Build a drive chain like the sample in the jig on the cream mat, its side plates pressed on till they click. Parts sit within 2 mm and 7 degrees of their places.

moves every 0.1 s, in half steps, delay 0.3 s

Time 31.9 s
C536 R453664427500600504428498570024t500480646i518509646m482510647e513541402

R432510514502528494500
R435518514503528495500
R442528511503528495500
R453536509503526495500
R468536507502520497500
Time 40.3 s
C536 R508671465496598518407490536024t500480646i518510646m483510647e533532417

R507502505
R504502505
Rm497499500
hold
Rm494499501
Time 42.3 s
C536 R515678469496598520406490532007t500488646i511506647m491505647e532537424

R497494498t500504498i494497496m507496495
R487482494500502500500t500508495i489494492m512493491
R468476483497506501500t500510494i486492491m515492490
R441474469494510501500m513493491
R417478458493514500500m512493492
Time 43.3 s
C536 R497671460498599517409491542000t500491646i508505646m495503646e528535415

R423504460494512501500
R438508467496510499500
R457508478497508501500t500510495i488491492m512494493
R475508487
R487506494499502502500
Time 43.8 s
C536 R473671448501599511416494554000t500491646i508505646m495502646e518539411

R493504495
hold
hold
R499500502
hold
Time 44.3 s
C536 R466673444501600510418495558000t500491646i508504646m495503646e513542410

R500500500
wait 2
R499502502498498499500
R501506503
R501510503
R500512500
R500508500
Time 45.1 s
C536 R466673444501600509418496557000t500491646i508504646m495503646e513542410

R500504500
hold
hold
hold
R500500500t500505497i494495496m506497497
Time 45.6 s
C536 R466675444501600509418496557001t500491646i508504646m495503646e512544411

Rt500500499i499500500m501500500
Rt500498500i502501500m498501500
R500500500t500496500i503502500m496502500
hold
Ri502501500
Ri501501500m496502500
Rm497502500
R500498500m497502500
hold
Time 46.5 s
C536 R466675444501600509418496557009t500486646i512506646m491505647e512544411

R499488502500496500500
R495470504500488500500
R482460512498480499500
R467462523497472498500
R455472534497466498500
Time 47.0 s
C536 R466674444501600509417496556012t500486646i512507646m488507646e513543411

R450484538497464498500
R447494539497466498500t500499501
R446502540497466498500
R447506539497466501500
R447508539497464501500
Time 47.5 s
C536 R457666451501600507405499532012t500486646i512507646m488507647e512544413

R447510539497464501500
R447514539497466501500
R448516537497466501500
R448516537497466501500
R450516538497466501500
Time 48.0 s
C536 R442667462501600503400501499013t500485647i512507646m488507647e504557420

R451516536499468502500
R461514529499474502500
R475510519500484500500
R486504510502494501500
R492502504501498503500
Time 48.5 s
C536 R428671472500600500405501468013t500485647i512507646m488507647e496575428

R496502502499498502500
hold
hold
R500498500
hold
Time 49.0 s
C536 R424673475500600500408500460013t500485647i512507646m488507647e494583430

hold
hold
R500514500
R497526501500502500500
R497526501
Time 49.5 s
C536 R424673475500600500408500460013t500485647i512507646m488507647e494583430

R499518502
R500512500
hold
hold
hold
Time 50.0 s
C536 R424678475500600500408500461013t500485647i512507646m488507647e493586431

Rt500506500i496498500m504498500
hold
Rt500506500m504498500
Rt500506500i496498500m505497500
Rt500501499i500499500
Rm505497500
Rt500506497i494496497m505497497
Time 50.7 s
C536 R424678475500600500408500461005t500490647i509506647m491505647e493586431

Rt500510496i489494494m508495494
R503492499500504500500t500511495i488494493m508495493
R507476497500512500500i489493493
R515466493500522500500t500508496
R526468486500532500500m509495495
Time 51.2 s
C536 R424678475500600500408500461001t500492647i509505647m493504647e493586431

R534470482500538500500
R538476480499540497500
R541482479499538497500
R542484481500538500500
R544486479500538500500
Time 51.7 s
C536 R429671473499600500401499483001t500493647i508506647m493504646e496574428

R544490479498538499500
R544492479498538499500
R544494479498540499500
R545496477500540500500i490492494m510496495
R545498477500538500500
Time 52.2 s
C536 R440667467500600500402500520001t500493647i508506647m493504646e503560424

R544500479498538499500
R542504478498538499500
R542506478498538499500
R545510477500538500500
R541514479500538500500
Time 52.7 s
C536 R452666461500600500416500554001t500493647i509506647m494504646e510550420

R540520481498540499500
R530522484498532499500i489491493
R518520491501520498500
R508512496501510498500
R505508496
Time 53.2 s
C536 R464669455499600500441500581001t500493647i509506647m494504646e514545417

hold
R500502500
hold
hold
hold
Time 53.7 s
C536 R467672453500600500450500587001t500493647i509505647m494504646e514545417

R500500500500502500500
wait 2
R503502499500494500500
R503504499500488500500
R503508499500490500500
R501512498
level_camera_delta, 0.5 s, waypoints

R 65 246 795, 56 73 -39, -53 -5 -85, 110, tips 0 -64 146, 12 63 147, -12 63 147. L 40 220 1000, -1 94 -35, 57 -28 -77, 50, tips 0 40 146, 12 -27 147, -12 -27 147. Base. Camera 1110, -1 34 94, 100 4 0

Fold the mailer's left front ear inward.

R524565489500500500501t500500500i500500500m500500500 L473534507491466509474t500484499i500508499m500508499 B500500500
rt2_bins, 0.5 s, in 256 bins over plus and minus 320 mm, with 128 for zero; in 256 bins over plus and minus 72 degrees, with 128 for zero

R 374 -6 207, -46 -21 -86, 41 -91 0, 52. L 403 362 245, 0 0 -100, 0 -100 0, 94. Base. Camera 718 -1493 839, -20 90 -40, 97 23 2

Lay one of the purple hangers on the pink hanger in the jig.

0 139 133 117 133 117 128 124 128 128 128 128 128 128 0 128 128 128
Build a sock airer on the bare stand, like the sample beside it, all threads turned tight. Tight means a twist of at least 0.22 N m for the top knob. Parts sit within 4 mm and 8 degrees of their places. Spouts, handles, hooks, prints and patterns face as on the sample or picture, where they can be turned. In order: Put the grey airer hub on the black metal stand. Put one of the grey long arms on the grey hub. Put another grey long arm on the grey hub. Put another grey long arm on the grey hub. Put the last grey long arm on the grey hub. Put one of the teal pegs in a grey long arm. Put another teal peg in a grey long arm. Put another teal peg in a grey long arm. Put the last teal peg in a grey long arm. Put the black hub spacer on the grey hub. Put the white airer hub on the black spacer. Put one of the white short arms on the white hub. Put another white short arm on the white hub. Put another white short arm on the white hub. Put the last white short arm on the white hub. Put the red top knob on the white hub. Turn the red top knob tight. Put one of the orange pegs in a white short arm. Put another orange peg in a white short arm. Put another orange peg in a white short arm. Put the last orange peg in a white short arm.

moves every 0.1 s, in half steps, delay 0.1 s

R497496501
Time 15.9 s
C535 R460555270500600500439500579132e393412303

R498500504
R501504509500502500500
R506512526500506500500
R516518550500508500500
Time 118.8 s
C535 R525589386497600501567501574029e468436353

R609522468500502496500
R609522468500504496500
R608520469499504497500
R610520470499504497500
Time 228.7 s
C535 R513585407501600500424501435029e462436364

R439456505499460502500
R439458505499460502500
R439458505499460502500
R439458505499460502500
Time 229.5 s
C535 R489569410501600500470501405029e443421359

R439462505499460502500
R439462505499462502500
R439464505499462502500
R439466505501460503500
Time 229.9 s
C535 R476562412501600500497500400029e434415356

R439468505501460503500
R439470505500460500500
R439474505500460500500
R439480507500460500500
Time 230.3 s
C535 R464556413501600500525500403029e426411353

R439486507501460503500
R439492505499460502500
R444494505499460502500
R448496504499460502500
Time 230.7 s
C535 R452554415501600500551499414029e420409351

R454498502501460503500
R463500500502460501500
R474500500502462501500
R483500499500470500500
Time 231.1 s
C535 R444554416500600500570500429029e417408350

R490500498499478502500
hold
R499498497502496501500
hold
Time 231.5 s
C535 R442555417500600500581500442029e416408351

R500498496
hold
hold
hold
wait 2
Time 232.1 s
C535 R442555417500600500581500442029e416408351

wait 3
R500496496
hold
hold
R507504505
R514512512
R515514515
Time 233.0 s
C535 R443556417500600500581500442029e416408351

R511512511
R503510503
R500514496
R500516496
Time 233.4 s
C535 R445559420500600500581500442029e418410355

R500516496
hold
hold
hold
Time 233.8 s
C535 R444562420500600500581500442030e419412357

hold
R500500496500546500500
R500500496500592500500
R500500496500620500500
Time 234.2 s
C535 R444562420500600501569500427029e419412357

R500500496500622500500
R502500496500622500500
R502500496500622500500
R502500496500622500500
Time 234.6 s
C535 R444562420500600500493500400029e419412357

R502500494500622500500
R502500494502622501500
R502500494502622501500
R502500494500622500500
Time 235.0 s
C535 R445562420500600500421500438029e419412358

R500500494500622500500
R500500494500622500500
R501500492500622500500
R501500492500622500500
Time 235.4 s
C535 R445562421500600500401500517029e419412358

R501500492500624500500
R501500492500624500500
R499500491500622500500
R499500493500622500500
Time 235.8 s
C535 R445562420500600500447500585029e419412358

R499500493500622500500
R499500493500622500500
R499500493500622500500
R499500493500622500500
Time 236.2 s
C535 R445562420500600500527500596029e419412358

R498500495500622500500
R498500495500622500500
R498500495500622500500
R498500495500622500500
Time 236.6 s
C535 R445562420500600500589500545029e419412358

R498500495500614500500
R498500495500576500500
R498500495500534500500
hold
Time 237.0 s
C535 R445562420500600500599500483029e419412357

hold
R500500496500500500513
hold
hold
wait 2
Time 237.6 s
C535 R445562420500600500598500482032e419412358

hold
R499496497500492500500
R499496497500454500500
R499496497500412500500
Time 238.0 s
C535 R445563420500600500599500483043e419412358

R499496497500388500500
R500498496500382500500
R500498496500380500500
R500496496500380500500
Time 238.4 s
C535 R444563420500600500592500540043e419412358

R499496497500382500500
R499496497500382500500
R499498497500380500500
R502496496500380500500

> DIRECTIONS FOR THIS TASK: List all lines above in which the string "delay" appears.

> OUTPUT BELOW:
moves every 0.1 s, in half steps, delay 0.3 s
moves every 0.1 s, in half steps, delay 0.1 s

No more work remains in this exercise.